O cosmopolitismo neoliberal demonstra, coerentemente, grande apreço a organismos internacionais —mas não os de caráter político, como a Liga das Nações ou a ONU, enaltecidas pelos liberais democratas, e sim os financeiros, como o FMI, bancos e empresas multinacionais.

E se é verdade que ambas as tradições liberais podem ter uma aproximação instrumental com o autoritarismo, no caso dos neoliberais essa dimensão é muito mais acentuada. De todo esse diagnóstico negativo dos libertários econômicos sobre a situação do Brasil resultava um descompromisso ainda maior com a democracia.

A necessidade de um choque civilizador de capitalismo vindo de fora justificava métodos autoritários. A marca acentuadamente demofóbica já estava presente nos fundadores libertários da República, como os irmãos Alberto e Campos Sales, que ajudaram a urdir o golpe de 1889 contra os liberais e defendiam a toda força o presidencialismo, na crença de que só um governo forte e enérgico poderia enfrentar o “socialismo”.

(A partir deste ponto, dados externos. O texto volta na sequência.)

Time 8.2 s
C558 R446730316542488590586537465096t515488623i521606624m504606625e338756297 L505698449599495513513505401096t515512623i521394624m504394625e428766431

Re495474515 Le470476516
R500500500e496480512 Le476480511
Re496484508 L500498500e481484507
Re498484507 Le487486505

No século 20, Eugênio Gudin e Roberto Campos demonstraram idêntico descaso com o regime democrático. Diziam que as constituições de 1946 e 1988, por não corresponderem às suas doutrinas, eram produtos da ignorância e da utopia. Como nenhuma delas resolvia os problemas do país, duravam pouco e mereciam, por isso, o desprezo geral.

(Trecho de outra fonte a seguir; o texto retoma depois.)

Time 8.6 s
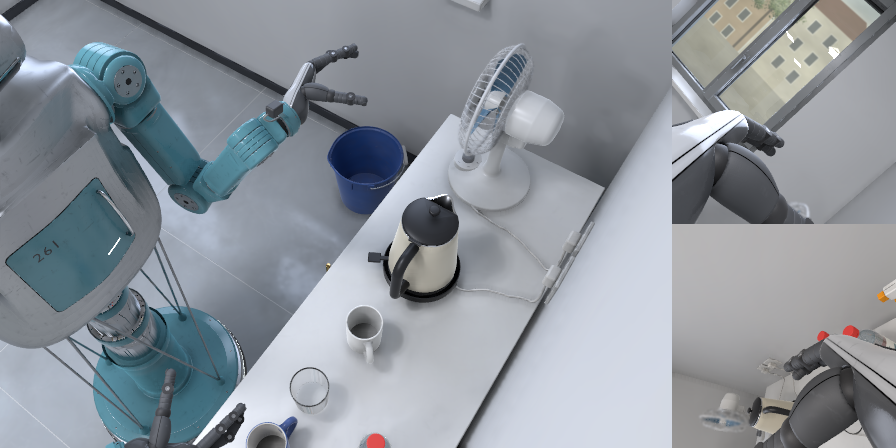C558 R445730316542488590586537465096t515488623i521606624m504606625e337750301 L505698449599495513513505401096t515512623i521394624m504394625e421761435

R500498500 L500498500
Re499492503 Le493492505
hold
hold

Muitas tensões marcaram a convivência dos dois liberalismos, o democrático e o neoliberal, em nosso país. Para Rui Barbosa, o presidente Campos Sales era o grande artífice do conservadorismo da Primeira República. Ele acusava Sales de autoritário, oligarca e corruptor, assim como via na política neoliberal de seu ministro da Fazenda, Joaquim Murtinho, uma cortina de fumaça doutrinária destinada a favorecer os interesses internacionais. Já Sales e Murtinho chamavam Rui de subversivo e tendente ao socialismo, criticando sua política econômica.

Quando o regime militar impôs a Constituição de 1967, o liberal democrata Afonso Arinos também se queixou de que a nova Carta continha “excessivo liberalismo econômico em contraste com o autoritarismo político”. Em defesa dela, os neoliberais Gudin e Roberto Campos justificaram o fortalecimento do Executivo pela necessidade de passar as reformas modernizadoras de corte libertário.

Roberto Campos também se estranhou publicamente com Carlos Lacerda, quando este atacou sua política neoliberal como própria de tecnocratas e defendeu uma abordagem pragmática da economia. No livro “Brasil entre a Verdade e a Mentira” (1965), Lacerda invocou em seu apoio a autoridade de Rui Barbosa, cuja obra defendeu contra Murtinho e Campos.

Apoiador de primeira hora do golpe militar, Lacerda acabou preso após o AI-5 e teve seus direitos políticos cassados. Também para ele, a adesão ao golpismo resultou numa “jornada de otários”. A história se repetiu recentemente, com a adesão dos liberais democratas ao lavajatismo como método de deposição da esquerda. Ao invés de chegarem ao reino da liberdade republicana, esquentaram a cama para Jair Bolsonaro se deitar.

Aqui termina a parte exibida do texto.